Hey, though, I'm still going to give a thumbs-up to Ellison the Editor-- both of those DANGEROUS VISIONS anthologies (downstairs on the basement shelves even now, I believe) are excellent. Kind of puts me in a mind to go pull one out, in fact. Wonder if I have time?
HB
I haven't read much of Ellison's stuff, though I do have a Hulk paperback with some of the comics stories he was involved in 9and there was an issue of Daredevil for which he wrote the story that I always liked). From what I've heard about him as a person, I don't think I'd want to hang out with him (the Connie Willis thing alone is enough to make me not like him).
Ellison appeared as himself in the new Scooby Doo show a few years back, and in a subsequent episode Velma said she tried to reach him but he was unavailable, since he was at "a misanthropes' convention"; I think that pretty much sums it up.
Rip- our copies of DANGEROUS VISIONS seem to have shared a similar fate. I had both volumes, which have vanished somewhen.
Groove and HB- that sounds like a future discussion: do we separate creations from their creators?
I thought Harlan was being unreasonable when he when he blew his stack over how they "eviscerated" his story for that Star Trek episode.
I mean, without the commercials, those episodes are only forty minutes long, or so. You can't fit all that stuff in there.

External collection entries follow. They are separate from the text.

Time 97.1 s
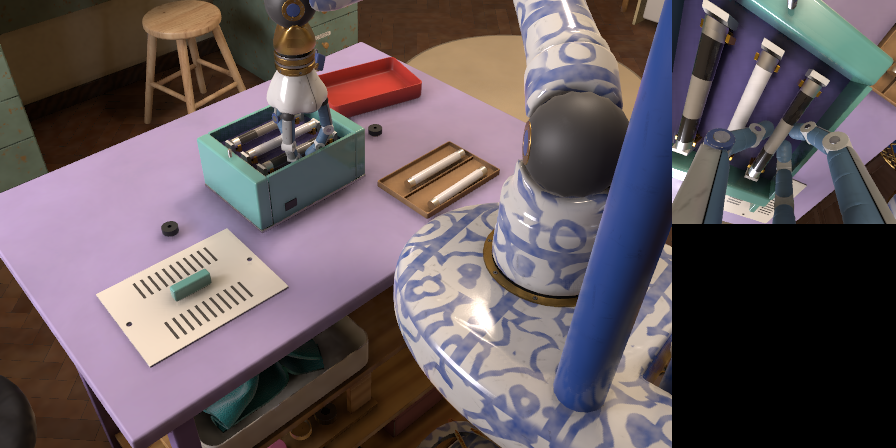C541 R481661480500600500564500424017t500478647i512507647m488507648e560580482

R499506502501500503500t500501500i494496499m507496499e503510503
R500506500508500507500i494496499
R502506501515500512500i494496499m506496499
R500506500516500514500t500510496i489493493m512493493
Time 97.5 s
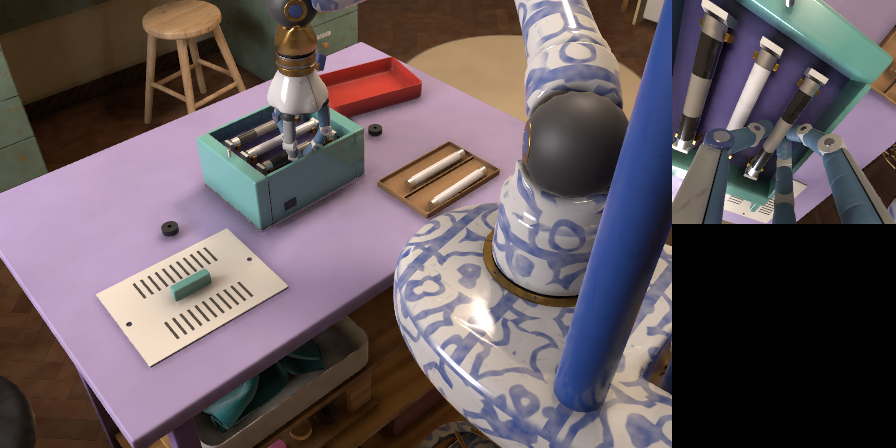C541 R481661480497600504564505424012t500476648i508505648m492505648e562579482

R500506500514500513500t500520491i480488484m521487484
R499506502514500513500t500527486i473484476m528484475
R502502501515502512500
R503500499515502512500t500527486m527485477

However, when they panned his idea for a Star Trek movie script where the crew meets God, because it wasn't big and bold enough, he was right to be steamed.
M.P.
HB, Cosby is an extreme case, but yeah, there are definitely times when you have to face the person "behind the curtain" so to speak. And that would be a great discussion. After Ellison, John Byrne, Frank Miller, and Alan Moore are the first to come to mind when it comes to "can/will/do we separate the artist from the art?" Some we can, some we can't. How do we decide? Veddy intedestink...

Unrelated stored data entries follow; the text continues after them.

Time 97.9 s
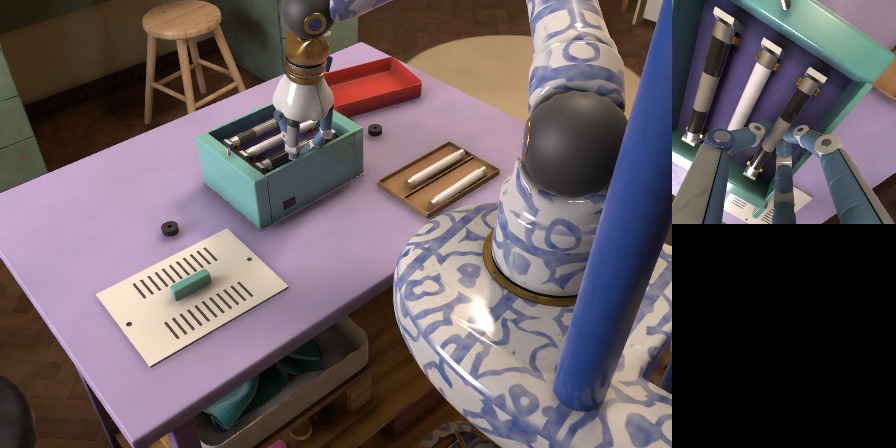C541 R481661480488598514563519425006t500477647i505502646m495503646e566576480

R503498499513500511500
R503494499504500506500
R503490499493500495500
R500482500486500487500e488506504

Anonymous said... "when they panned his idea for a Star Trek movie script where the crew meets God, because it wasn't big and bold enough, he was right to be steamed."
I thought that was because it would have 'alienated' (get it?) every devout Christian and Jewish person in America and worldwide.
Maybe, but why?
M.P.
And isn't that. . . isn't that sort of what Star Trek V was about anyhow-? Which is also the element that made it seem, strangely enough, limited and kind of stupid?? (Why would God physically reside at the center of one galaxy out of countless billions? Why would he take human form? Etc, etc, etc-- there was just no end of why-this-doesn't-work details that seemed to be waved aside in the drive to make that very weak film. . . )
And heck, this particular "God" didn't even seem to be a powerful an entity as most of the unimaginably advanced races of omnipo-beings that the Original Series was all-but littered with-! If Ellison was angry because they eventually sort of stole his idea, that's unfortunate, because it's an awfully bad idea, IMHO.